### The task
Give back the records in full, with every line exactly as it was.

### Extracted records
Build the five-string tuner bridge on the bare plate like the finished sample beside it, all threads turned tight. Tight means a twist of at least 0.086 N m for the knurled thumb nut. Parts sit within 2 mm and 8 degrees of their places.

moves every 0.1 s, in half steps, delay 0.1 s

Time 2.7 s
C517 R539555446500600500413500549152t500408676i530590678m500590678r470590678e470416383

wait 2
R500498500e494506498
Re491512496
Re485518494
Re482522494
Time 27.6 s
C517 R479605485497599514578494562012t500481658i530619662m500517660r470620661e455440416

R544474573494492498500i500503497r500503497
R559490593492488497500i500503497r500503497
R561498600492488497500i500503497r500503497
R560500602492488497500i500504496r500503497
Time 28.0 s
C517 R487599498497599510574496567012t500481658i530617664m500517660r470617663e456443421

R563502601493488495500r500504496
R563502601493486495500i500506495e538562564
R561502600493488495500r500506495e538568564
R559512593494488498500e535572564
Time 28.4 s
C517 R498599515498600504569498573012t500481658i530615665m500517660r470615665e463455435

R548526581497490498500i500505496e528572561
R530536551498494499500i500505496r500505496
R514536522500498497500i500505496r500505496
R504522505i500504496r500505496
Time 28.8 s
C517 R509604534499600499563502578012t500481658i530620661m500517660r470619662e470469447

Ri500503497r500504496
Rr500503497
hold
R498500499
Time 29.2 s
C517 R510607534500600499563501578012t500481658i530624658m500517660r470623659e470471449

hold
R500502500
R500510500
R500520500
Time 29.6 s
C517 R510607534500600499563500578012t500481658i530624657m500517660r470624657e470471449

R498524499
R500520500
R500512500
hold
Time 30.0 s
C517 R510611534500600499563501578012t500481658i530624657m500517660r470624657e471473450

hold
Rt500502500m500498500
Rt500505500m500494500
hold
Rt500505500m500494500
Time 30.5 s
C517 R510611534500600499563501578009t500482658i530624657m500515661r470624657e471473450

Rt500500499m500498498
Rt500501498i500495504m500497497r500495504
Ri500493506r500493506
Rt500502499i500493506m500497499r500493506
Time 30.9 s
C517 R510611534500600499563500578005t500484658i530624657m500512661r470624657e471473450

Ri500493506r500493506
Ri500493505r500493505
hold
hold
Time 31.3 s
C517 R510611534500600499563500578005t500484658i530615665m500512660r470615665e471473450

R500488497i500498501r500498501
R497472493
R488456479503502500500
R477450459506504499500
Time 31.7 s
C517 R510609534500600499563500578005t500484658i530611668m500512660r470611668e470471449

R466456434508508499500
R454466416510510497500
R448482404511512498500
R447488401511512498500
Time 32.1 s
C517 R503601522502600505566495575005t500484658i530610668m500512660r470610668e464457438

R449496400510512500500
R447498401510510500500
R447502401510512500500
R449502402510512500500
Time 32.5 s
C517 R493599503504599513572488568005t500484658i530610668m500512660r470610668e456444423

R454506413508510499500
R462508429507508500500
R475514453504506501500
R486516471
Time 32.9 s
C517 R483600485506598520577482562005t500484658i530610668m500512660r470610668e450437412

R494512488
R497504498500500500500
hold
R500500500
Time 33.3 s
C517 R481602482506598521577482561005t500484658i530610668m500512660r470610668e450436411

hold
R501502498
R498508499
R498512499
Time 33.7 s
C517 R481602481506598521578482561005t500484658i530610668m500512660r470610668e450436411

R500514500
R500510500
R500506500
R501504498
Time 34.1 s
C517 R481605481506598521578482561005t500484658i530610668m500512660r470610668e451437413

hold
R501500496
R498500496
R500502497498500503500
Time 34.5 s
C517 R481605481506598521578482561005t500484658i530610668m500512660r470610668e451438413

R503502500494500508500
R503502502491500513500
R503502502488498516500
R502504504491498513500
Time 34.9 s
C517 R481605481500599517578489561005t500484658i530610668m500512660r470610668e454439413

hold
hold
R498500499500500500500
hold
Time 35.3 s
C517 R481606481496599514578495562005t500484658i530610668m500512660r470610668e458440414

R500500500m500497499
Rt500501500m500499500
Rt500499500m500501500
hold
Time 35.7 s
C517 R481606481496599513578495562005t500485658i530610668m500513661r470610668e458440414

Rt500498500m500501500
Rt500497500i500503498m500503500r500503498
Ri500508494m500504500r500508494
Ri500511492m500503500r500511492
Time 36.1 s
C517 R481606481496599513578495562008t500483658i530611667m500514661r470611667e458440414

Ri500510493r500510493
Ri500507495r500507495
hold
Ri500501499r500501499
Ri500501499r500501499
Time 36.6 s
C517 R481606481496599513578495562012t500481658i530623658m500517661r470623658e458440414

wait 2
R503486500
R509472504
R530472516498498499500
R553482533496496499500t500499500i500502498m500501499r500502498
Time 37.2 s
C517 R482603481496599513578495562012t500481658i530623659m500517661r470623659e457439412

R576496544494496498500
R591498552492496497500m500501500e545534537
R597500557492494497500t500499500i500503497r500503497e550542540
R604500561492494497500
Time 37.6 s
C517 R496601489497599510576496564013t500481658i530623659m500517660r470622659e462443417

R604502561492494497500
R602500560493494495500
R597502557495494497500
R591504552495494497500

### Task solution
Build the five-string tuner bridge on the bare plate like the finished sample beside it, all threads turned tight. Tight means a twist of at least 0.086 N m for the knurled thumb nut. Parts sit within 2 mm and 8 degrees of their places.

moves every 0.1 s, in half steps, delay 0.1 s

Time 2.7 s
C517 R539555446500600500413500549152t500408676i530590678m500590678r470590678e470416383

wait 2
R500498500e494506498
Re491512496
Re485518494
Re482522494
Time 27.6 s
C517 R479605485497599514578494562012t500481658i530619662m500517660r470620661e455440416

R544474573494492498500i500503497r500503497
R559490593492488497500i500503497r500503497
R561498600492488497500i500503497r500503497
R560500602492488497500i500504496r500503497
Time 28.0 s
C517 R487599498497599510574496567012t500481658i530617664m500517660r470617663e456443421

R563502601493488495500r500504496
R563502601493486495500i500506495e538562564
R561502600493488495500r500506495e538568564
R559512593494488498500e535572564
Time 28.4 s
C517 R498599515498600504569498573012t500481658i530615665m500517660r470615665e463455435

R548526581497490498500i500505496e528572561
R530536551498494499500i500505496r500505496
R514536522500498497500i500505496r500505496
R504522505i500504496r500505496
Time 28.8 s
C517 R509604534499600499563502578012t500481658i530620661m500517660r470619662e470469447

Ri500503497r500504496
Rr500503497
hold
R498500499
Time 29.2 s
C517 R510607534500600499563501578012t500481658i530624658m500517660r470623659e470471449

hold
R500502500
R500510500
R500520500
Time 29.6 s
C517 R510607534500600499563500578012t500481658i530624657m500517660r470624657e470471449

R498524499
R500520500
R500512500
hold
Time 30.0 s
C517 R510611534500600499563501578012t500481658i530624657m500517660r470624657e471473450

hold
Rt500502500m500498500
Rt500505500m500494500
hold
Rt500505500m500494500
Time 30.5 s
C517 R510611534500600499563501578009t500482658i530624657m500515661r470624657e471473450

Rt500500499m500498498
Rt500501498i500495504m500497497r500495504
Ri500493506r500493506
Rt500502499i500493506m500497499r500493506
Time 30.9 s
C517 R510611534500600499563500578005t500484658i530624657m500512661r470624657e471473450

Ri500493506r500493506
Ri500493505r500493505
hold
hold
Time 31.3 s
C517 R510611534500600499563500578005t500484658i530615665m500512660r470615665e471473450

R500488497i500498501r500498501
R497472493
R488456479503502500500
R477450459506504499500
Time 31.7 s
C517 R510609534500600499563500578005t500484658i530611668m500512660r470611668e470471449

R466456434508508499500
R454466416510510497500
R448482404511512498500
R447488401511512498500
Time 32.1 s
C517 R503601522502600505566495575005t500484658i530610668m500512660r470610668e464457438

R449496400510512500500
R447498401510510500500
R447502401510512500500
R449502402510512500500
Time 32.5 s
C517 R493599503504599513572488568005t500484658i530610668m500512660r470610668e456444423

R454506413508510499500
R462508429507508500500
R475514453504506501500
R486516471
Time 32.9 s
C517 R483600485506598520577482562005t500484658i530610668m500512660r470610668e450437412

R494512488
R497504498500500500500
hold
R500500500
Time 33.3 s
C517 R481602482506598521577482561005t500484658i530610668m500512660r470610668e450436411

hold
R501502498
R498508499
R498512499
Time 33.7 s
C517 R481602481506598521578482561005t500484658i530610668m500512660r470610668e450436411

R500514500
R500510500
R500506500
R501504498
Time 34.1 s
C517 R481605481506598521578482561005t500484658i530610668m500512660r470610668e451437413

hold
R501500496
R498500496
R500502497498500503500
Time 34.5 s
C517 R481605481506598521578482561005t500484658i530610668m500512660r470610668e451438413

R503502500494500508500
R503502502491500513500
R503502502488498516500
R502504504491498513500
Time 34.9 s
C517 R481605481500599517578489561005t500484658i530610668m500512660r470610668e454439413

hold
hold
R498500499500500500500
hold
Time 35.3 s
C517 R481606481496599514578495562005t500484658i530610668m500512660r470610668e458440414

R500500500m500497499
Rt500501500m500499500
Rt500499500m500501500
hold
Time 35.7 s
C517 R481606481496599513578495562005t500485658i530610668m500513661r470610668e458440414

Rt500498500m500501500
Rt500497500i500503498m500503500r500503498
Ri500508494m500504500r500508494
Ri500511492m500503500r500511492
Time 36.1 s
C517 R481606481496599513578495562008t500483658i530611667m500514661r470611667e458440414

Ri500510493r500510493
Ri500507495r500507495
hold
Ri500501499r500501499
Ri500501499r500501499
Time 36.6 s
C517 R481606481496599513578495562012t500481658i530623658m500517661r470623658e458440414

wait 2
R503486500
R509472504
R530472516498498499500
R553482533496496499500t500499500i500502498m500501499r500502498
Time 37.2 s
C517 R482603481496599513578495562012t500481658i530623659m500517661r470623659e457439412

R576496544494496498500
R591498552492496497500m500501500e545534537
R597500557492494497500t500499500i500503497r500503497e550542540
R604500561492494497500
Time 37.6 s
C517 R496601489497599510576496564013t500481658i530623659m500517660r470622659e462443417

R604502561492494497500
R602500560493494495500
R597502557495494497500
R591504552495494497500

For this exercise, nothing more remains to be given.